Это была удача. Несомненно, удача. На такое Михаил и не рассчитывал.
– И где же это сокровище?
– Заперли в мастерских. В подвале. Это тут рядом, – Татьяна потрогала повязку на предплечье Макса и, кажется, осталась довольна. – Могу показать. Если хотите, конечно…
– Обязательно, – сказал Сергеев, вставая.
– Ты осторожнее, – предупредил Пирогов. – Мы ее вчетвером крутили-крутили, так она еще двоим ребра поломала.
– И одному руку, – бесстрастно добавила Татьяна.
– Да уж я как-нибудь, – он поправил на плече автомат. – Но за предупреждение спасибо! Куда идти-то?
– Тут недалеко.
– Сергеев, – сказал ему вслед Макс, – и еще… Не слушай ее.
Он еще раз потрогал набрякший под глазом мешочек.
– То, что она в морду может дать, – это полбеды. А вот говорить с ней действительно опасно.
– Не волнуйся, Макс, – Михаил еще раз посмотрел на Пирогова, бледного, раненого и измученного, и понял, что Максу по-настоящему страшно.
– Я справлюсь. Но за предупреждение спасибо, – повторил он.
В подвале пахло сыростью больше, чем на первом этаже. К запаху влажного бетона и штукатурки примешивались еще специфический запашок плесени, сладковатая вонь подгнивающей органики и отдаленный запах испражнений. Напитанный влагой бетон лестничных пролетов крошился под ногами.
«Еще несколько лет, – подумал Сергеев, спускаясь вниз, – и находиться в помещениях станет опасно». Строили на века. Но, для того чтобы дом жил, пусть не век, пусть лет сорок-пятьдесят, в доме должны быть люди. Без них, без смысла существования, здание начинает превращаться в развалины. Эти дома ранены Волной и ранены смертельно.

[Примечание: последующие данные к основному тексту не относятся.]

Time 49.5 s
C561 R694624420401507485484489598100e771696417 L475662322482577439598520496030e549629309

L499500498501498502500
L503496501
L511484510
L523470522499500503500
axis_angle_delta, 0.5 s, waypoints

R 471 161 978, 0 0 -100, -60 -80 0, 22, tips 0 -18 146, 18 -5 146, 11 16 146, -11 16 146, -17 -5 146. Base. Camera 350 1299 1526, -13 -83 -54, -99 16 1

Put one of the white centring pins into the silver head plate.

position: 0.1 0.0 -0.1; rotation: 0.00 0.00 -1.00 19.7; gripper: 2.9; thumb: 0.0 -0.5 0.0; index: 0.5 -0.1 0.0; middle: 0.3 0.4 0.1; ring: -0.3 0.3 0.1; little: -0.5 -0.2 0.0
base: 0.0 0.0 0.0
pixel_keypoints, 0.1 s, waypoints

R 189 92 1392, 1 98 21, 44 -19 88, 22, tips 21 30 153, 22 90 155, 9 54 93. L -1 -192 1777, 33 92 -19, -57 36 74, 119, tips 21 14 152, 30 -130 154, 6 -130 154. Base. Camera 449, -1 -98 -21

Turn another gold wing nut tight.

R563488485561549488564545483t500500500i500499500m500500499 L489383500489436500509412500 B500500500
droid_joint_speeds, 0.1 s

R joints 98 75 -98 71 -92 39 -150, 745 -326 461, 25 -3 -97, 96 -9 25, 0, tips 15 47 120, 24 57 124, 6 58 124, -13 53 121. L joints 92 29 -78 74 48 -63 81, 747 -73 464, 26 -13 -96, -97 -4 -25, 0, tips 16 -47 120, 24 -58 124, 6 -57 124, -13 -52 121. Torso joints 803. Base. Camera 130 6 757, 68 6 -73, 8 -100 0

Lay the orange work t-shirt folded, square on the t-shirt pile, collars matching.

Им осталось недолго.
Он потрогал пальцами серую стену, по которой, как слезы, скатывались крупные прозрачные капли воды. Они покрывали бетон, словно пот, выступающий из пор на человеческом теле.
Внизу, у массивных дверей, когда-то ведших в бомбоубежище, сидел Локоть – полный, одутловатый мужик лет сорока с круглыми, как пятаки, глазами. Он сидел на корточках, положив помповый «ремингтон» на культю левой руки, из-за которой и получил свое прозвище, и жевал длинную щепку редкими, желтыми, как старая слоновая кость, зубами.
– Привет, – сказал Сергеев.
Он Локтя недолюбливал. Причины тому были чисто внутренние, скорее интуитивные, чем фактические. Ну, был Локоть в жизни прошлой ментовской шишкой? Ну, рассказывали о нем разное – это же прошлая жизнь была, не эта. Та кончилась давно, канула во тьму. А в новой жизни Локоть вроде бы был мужик ничего. Правильный, воинственный, смелый. Из-за смелости его руку-то и отстрелили. Из обреза такого же помповика, в упор. Так, что и пришивать стало нечего. За что ж его не любить? Как-то и непонятно…
Но нелюбовь – вещь тонкая, объясняемая с трудом. Да и что тут объяснять? И к чему? Дороги у Сергеева и Локтя были разные, виделись они редко, и крестников общих, видит Бог, не намечалось.
Но все равно, увидев присевшего у двери на собственные пятки Локтя, Михаил подобрался, чтобы не сказать – напрягся.
– Привет, – ответил Локоть, не поднимаясь. – В гости, что ли?
– Угадал, – буркнул Сергеев.
– Не бздишь? – на физиономии Локтя, широкой и откормленной, покрытой редкими бледными веснушками, появилась злорадная улыбка. – Она тут выла, как волчица. Макс рассказывал?
Сергеев кивнул, осматриваясь.
– Ее когда вязали – чуть не убили. Пока по башке прикладом не дали, всех калечила. Малая, а сильная. Тебе открывать?
– Угадал.
– Ей там рот заклеили, чтобы не напела охране чего не того. Ты не отлепляй пластырь-то!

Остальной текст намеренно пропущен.